Which meant she had to look happy to see him, and he had to look happy to see her. Kathie was afraid that might be a problem, so she pulled out her cell phone and called the bank, asking for him.
“May I say who’s calling?” the receptionist asked politely.
Kathie was pretty sure it was Stacy Morganstern, who used to be on the same peewee football cheerleading squad as Kim.
“Stacy? It’s Kathie.”
Stacy gasped. “Kathie Cassidy?”
“Yes.”
“You’re back in town? I hadn’t heard!”
“Just got in last night,” Kathie said. “How are you?”
“Well…fine. Just fine. How are you?”
“Great.”
“Where have you been? Everyone was so worried, and then no one knew, and—”
“Teaching. I was teaching. A temporary position in North Carolina, but it’s over now. Joe brought me home yesterday.”
“Joe?” Stacy gasped once more.
“Yes. He drove up and helped me move.” Not entirely untrue. He’d carried her suitcases to her car, after all.
“You’ve been seeing Joe? All this time?”
No way to answer that without lying, which Kathie really didn’t like to do.
“Stacy, I’m sorry. I’m kind of in a rush. I want to catch Joe before he makes lunch plans. Could you put me through?”
“Oh. Okay. Sure. I’ll get him for you.”
Kathie breathed a bit easier after escaping from the you’ve-been-seeing-Joe question. Relief was still rushing through her when Joe came on the phone.
“Kathie?” He sounded like a man approaching a rabid dog.
God, help me, please. I won’t ever go after my sister’s fiancé again. I swear. I won’t fall for any man I’m not allowed to have.
“We need to have lunch together,” she said in a rush, not giving herself time to think about it.
Just do it.
Follow the plan.
The Joe-is-not-the-bad-guy plan.
“Okay,” he said, still sounding like she might bite his head off or something.
“I mean, if we’re going to do this, we just have to do it. Which means, people have to see us together.”
“Okay,” Joe said. “I’ll pick you up in a half hour?”
“No, I’ll meet you at the bank. It’s always crowded at noon. Might as well start there, letting people see us, and then we’ll go to the Corner Café.”
Joe groaned. “You mean the diner?”
“Yes.”
“Darlene remodeled and changed the name. It’s actually called the Corner Diner now and it’s bigger.”

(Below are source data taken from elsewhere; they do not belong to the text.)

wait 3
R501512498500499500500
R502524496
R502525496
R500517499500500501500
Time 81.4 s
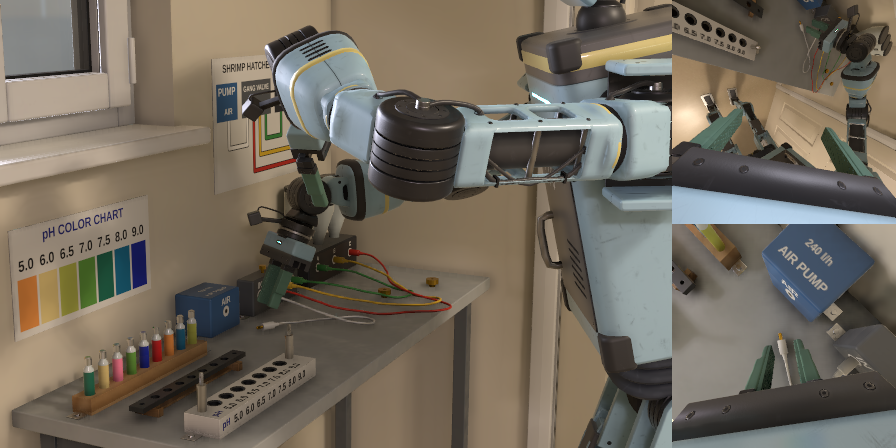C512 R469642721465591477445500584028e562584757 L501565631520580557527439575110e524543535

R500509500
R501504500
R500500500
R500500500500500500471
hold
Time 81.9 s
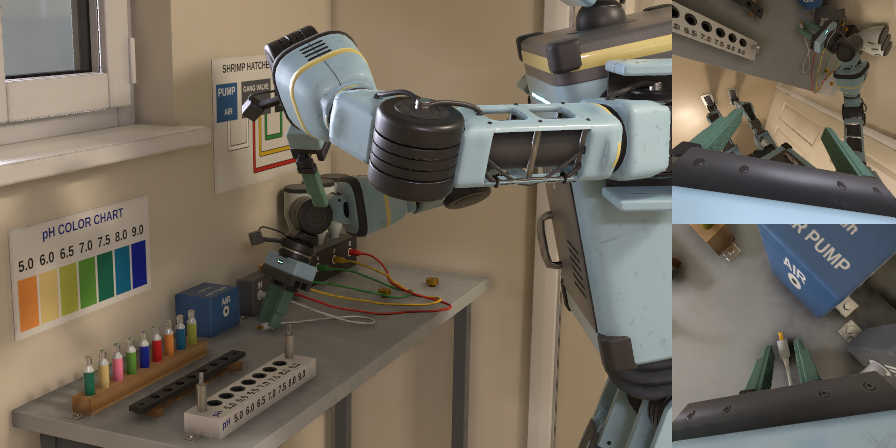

His chance meeting with Kate at the Corner Diner last fall was still probably the talk of the town, the best gossip to come out of the place in years. They’d run into each other in the midst of breaking up, and Kate had informed Joe very loudly that no, despite gossip to the contrary, she was not pregnant with his child or anyone else’s. She’d been spotted at the local OB/GYN’s office, taking a then-pregnant Shannon for a checkup. Everyone in town had assumed it was Kate who was pregnant, not Shannon, a girl Kate had met while volunteering with the Big Brothers Big Sisters organization.

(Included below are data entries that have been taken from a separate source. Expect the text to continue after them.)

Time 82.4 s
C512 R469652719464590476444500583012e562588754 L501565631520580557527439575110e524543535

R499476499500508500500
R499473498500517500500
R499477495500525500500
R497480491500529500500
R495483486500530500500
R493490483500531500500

So Kathie could understand why Joe was reluctant to be seen in the place, especially in another meeting destined to make the gossip rounds.
“We have to,” Kathie said. “And try to look happy when you see me. You’re supposed to be crazy about me, remember? Otherwise, you can’t be devastated when I break your heart in a month or so.”
Joe fought the urge to drum his fingers on his desk, a habit he’d given up two years ago as a New Year’s Eve resolution, because it wasn’t good for a man to show any outward sign of weakness. Or stress.